Article réservé aux abonnés
Lita Albuquerque, Spine of the Earth, 1980
Pigments, roches et cadran solaire en bois, lac El Mirage, désert de Mojave, Californie • © & Courtesy Lita Albuquerque / Photo Kohn Gallery, Los Angeles
Inaugurée fin septembre, « Groundswell: Women of Land Art » bouscule la lecture du mouvement artistique américain que l’on a trop souvent associé aux cow-boys virils de la Beat Generation. Pour la première fois, une exposition met en avant douze artistes audacieuses, photographes ou philosophes, qui ont occupé le sol américain.
Né dans les années 1960, le Land Art s’est développé tel un rhizome : hors des galeries, loin des institutions. Il traduit à l’époque le désir de certains artistes de voir plus grand. Alors que certains veulent simplement modeler la terre, d’autres se confrontent à ses forces et ses énergies.
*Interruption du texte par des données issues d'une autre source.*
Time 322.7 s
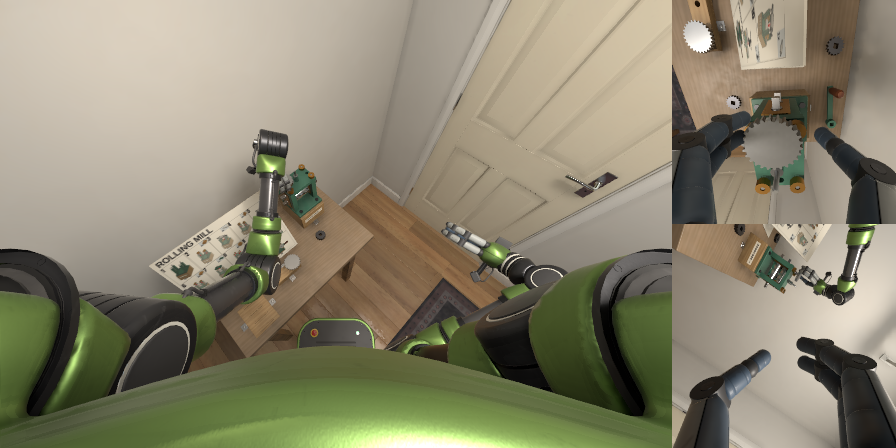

Ils s’appellent Robert Smithson, Michael Heizer, Walter De Maria, et aiment le rugissement des moteurs de pelleteuse, les kilomètres de routes en pick-up bricolé, les expéditions solitaires. Peu de place est faite aux femmes donc. D’ailleurs il suffit de regarder les photos de groupe d’artistes pour sentir cette atmosphère riche en testostérone.
Nancy Holt, Sun Tunnels, 1973–1976
ciment, acier, terre dans le desert Great Basin, Utah • 270 × 2620 × 1610 cm • Coll. Dia Art Foundation avec le support de Holt /Smithson Foundation • © 2023 Holt / Smithson Foundation & Dia Art Foundation / © Adagp, Paris 2023
Malgré ce dont témoignent les images, c’est une femme qui a permis tout cela : Virginia Dwan (1931–2022). Galeriste et mécène, elle est la seule à ouvrir deux galeries dédiées, d’abord à Los Angeles, puis à New York. Présente sur tous les fronts, elle voyage avec ces artistes, trouve les terrains qui accueillent les œuvres, finance chacun d’entre eux, écrit et publie.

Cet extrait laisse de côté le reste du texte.